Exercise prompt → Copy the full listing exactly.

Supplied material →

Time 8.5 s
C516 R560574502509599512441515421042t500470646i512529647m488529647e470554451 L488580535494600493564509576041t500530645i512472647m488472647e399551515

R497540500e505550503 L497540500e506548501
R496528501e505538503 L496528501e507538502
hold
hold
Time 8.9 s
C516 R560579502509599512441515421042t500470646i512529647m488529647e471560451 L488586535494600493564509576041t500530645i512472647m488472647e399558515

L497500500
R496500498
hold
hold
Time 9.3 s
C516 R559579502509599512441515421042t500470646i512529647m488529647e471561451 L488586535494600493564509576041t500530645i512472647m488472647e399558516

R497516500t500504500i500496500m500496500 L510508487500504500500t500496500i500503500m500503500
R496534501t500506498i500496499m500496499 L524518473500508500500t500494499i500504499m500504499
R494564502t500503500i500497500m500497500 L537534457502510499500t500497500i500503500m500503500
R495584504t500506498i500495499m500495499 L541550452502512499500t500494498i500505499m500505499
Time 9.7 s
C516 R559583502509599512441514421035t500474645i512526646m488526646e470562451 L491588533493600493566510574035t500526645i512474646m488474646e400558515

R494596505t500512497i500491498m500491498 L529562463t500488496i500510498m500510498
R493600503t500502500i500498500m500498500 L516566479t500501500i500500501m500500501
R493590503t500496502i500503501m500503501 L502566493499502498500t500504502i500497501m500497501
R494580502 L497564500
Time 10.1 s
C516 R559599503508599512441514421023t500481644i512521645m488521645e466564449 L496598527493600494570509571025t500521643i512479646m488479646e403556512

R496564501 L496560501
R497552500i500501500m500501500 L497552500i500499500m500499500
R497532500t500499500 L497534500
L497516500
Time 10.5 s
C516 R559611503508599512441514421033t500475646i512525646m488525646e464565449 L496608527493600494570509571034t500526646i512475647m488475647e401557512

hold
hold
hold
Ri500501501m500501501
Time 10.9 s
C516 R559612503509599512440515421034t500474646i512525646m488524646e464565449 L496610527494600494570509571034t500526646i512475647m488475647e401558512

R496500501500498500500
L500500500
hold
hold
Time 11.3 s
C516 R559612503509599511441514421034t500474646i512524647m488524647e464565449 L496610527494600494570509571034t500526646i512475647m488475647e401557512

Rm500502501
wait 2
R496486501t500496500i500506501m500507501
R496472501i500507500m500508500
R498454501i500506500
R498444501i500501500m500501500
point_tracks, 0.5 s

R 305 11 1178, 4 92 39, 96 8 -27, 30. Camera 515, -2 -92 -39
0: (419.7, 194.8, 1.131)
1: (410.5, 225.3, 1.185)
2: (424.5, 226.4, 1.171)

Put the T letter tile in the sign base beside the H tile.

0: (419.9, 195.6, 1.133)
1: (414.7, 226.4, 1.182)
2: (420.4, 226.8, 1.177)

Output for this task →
Time 8.5 s
C516 R560574502509599512441515421042t500470646i512529647m488529647e470554451 L488580535494600493564509576041t500530645i512472647m488472647e399551515

R497540500e505550503 L497540500e506548501
R496528501e505538503 L496528501e507538502
hold
hold
Time 8.9 s
C516 R560579502509599512441515421042t500470646i512529647m488529647e471560451 L488586535494600493564509576041t500530645i512472647m488472647e399558515

L497500500
R496500498
hold
hold
Time 9.3 s
C516 R559579502509599512441515421042t500470646i512529647m488529647e471561451 L488586535494600493564509576041t500530645i512472647m488472647e399558516

R497516500t500504500i500496500m500496500 L510508487500504500500t500496500i500503500m500503500
R496534501t500506498i500496499m500496499 L524518473500508500500t500494499i500504499m500504499
R494564502t500503500i500497500m500497500 L537534457502510499500t500497500i500503500m500503500
R495584504t500506498i500495499m500495499 L541550452502512499500t500494498i500505499m500505499
Time 9.7 s
C516 R559583502509599512441514421035t500474645i512526646m488526646e470562451 L491588533493600493566510574035t500526645i512474646m488474646e400558515

R494596505t500512497i500491498m500491498 L529562463t500488496i500510498m500510498
R493600503t500502500i500498500m500498500 L516566479t500501500i500500501m500500501
R493590503t500496502i500503501m500503501 L502566493499502498500t500504502i500497501m500497501
R494580502 L497564500
Time 10.1 s
C516 R559599503508599512441514421023t500481644i512521645m488521645e466564449 L496598527493600494570509571025t500521643i512479646m488479646e403556512

R496564501 L496560501
R497552500i500501500m500501500 L497552500i500499500m500499500
R497532500t500499500 L497534500
L497516500
Time 10.5 s
C516 R559611503508599512441514421033t500475646i512525646m488525646e464565449 L496608527493600494570509571034t500526646i512475647m488475647e401557512

hold
hold
hold
Ri500501501m500501501
Time 10.9 s
C516 R559612503509599512440515421034t500474646i512525646m488524646e464565449 L496610527494600494570509571034t500526646i512475647m488475647e401558512

R496500501500498500500
L500500500
hold
hold
Time 11.3 s
C516 R559612503509599511441514421034t500474646i512524647m488524647e464565449 L496610527494600494570509571034t500526646i512475647m488475647e401557512

Rm500502501
wait 2
R496486501t500496500i500506501m500507501
R496472501i500507500m500508500
R498454501i500506500
R498444501i500501500m500501500
point_tracks, 0.5 s

R 305 11 1178, 4 92 39, 96 8 -27, 30. Camera 515, -2 -92 -39
0: (419.7, 194.8, 1.131)
1: (410.5, 225.3, 1.185)
2: (424.5, 226.4, 1.171)

Put the T letter tile in the sign base beside the H tile.

0: (419.9, 195.6, 1.133)
1: (414.7, 226.4, 1.182)
2: (420.4, 226.8, 1.177)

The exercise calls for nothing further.